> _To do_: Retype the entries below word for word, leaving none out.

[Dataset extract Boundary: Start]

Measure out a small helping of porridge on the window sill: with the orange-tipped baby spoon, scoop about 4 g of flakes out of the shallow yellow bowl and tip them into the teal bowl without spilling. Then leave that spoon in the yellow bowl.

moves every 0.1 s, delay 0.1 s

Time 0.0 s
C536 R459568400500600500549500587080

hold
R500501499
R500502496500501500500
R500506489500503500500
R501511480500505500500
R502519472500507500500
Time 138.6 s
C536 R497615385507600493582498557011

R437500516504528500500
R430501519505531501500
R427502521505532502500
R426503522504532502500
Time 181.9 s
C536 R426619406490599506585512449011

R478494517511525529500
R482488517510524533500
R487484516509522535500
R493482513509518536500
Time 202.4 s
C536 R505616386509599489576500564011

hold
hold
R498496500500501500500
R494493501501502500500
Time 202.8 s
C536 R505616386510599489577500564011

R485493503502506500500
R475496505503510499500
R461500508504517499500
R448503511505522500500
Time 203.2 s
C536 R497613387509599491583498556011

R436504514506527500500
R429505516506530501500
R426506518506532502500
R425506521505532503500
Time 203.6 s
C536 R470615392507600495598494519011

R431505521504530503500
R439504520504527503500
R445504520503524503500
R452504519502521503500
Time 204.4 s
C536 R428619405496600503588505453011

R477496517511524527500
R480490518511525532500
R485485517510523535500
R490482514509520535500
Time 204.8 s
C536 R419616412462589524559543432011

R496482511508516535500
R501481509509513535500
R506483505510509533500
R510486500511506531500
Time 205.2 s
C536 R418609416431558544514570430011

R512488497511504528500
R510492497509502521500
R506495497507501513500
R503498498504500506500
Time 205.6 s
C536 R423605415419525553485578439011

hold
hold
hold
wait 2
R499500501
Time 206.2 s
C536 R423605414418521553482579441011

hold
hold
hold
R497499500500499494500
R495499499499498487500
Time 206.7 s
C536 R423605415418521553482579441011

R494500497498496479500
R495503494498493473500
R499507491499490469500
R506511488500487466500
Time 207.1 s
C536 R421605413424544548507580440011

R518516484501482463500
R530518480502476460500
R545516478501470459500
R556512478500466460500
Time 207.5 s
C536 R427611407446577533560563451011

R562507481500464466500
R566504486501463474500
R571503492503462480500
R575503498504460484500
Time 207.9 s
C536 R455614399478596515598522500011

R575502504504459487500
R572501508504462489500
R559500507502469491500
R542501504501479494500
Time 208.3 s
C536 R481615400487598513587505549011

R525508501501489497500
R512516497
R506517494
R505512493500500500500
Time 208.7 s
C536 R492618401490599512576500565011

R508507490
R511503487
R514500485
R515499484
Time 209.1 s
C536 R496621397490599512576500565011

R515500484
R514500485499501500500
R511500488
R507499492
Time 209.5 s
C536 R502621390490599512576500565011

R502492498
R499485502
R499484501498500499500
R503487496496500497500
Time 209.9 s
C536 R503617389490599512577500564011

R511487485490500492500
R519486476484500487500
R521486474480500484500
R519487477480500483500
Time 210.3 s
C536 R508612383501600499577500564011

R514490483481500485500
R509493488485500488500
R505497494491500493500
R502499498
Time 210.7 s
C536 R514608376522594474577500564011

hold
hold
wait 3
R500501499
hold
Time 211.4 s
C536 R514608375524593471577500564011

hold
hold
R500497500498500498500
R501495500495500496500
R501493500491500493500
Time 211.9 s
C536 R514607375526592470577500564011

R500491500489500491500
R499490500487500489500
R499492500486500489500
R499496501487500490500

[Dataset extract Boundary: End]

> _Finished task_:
Measure out a small helping of porridge on the window sill: with the orange-tipped baby spoon, scoop about 4 g of flakes out of the shallow yellow bowl and tip them into the teal bowl without spilling. Then leave that spoon in the yellow bowl.

moves every 0.1 s, delay 0.1 s

Time 0.0 s
C536 R459568400500600500549500587080

hold
R500501499
R500502496500501500500
R500506489500503500500
R501511480500505500500
R502519472500507500500
Time 138.6 s
C536 R497615385507600493582498557011

R437500516504528500500
R430501519505531501500
R427502521505532502500
R426503522504532502500
Time 181.9 s
C536 R426619406490599506585512449011

R478494517511525529500
R482488517510524533500
R487484516509522535500
R493482513509518536500
Time 202.4 s
C536 R505616386509599489576500564011

hold
hold
R498496500500501500500
R494493501501502500500
Time 202.8 s
C536 R505616386510599489577500564011

R485493503502506500500
R475496505503510499500
R461500508504517499500
R448503511505522500500
Time 203.2 s
C536 R497613387509599491583498556011

R436504514506527500500
R429505516506530501500
R426506518506532502500
R425506521505532503500
Time 203.6 s
C536 R470615392507600495598494519011

R431505521504530503500
R439504520504527503500
R445504520503524503500
R452504519502521503500
Time 204.4 s
C536 R428619405496600503588505453011

R477496517511524527500
R480490518511525532500
R485485517510523535500
R490482514509520535500
Time 204.8 s
C536 R419616412462589524559543432011

R496482511508516535500
R501481509509513535500
R506483505510509533500
R510486500511506531500
Time 205.2 s
C536 R418609416431558544514570430011

R512488497511504528500
R510492497509502521500
R506495497507501513500
R503498498504500506500
Time 205.6 s
C536 R423605415419525553485578439011

hold
hold
hold
wait 2
R499500501
Time 206.2 s
C536 R423605414418521553482579441011

hold
hold
hold
R497499500500499494500
R495499499499498487500
Time 206.7 s
C536 R423605415418521553482579441011

R494500497498496479500
R495503494498493473500
R499507491499490469500
R506511488500487466500
Time 207.1 s
C536 R421605413424544548507580440011

R518516484501482463500
R530518480502476460500
R545516478501470459500
R556512478500466460500
Time 207.5 s
C536 R427611407446577533560563451011

R562507481500464466500
R566504486501463474500
R571503492503462480500
R575503498504460484500
Time 207.9 s
C536 R455614399478596515598522500011

R575502504504459487500
R572501508504462489500
R559500507502469491500
R542501504501479494500
Time 208.3 s
C536 R481615400487598513587505549011

R525508501501489497500
R512516497
R506517494
R505512493500500500500
Time 208.7 s
C536 R492618401490599512576500565011

R508507490
R511503487
R514500485
R515499484
Time 209.1 s
C536 R496621397490599512576500565011

R515500484
R514500485499501500500
R511500488
R507499492
Time 209.5 s
C536 R502621390490599512576500565011

R502492498
R499485502
R499484501498500499500
R503487496496500497500
Time 209.9 s
C536 R503617389490599512577500564011

R511487485490500492500
R519486476484500487500
R521486474480500484500
R519487477480500483500
Time 210.3 s
C536 R508612383501600499577500564011

R514490483481500485500
R509493488485500488500
R505497494491500493500
R502499498
Time 210.7 s
C536 R514608376522594474577500564011

hold
hold
wait 3
R500501499
hold
Time 211.4 s
C536 R514608375524593471577500564011

hold
hold
R500497500498500498500
R501495500495500496500
R501493500491500493500
Time 211.9 s
C536 R514607375526592470577500564011

R500491500489500491500
R499490500487500489500
R499492500486500489500
R499496501487500490500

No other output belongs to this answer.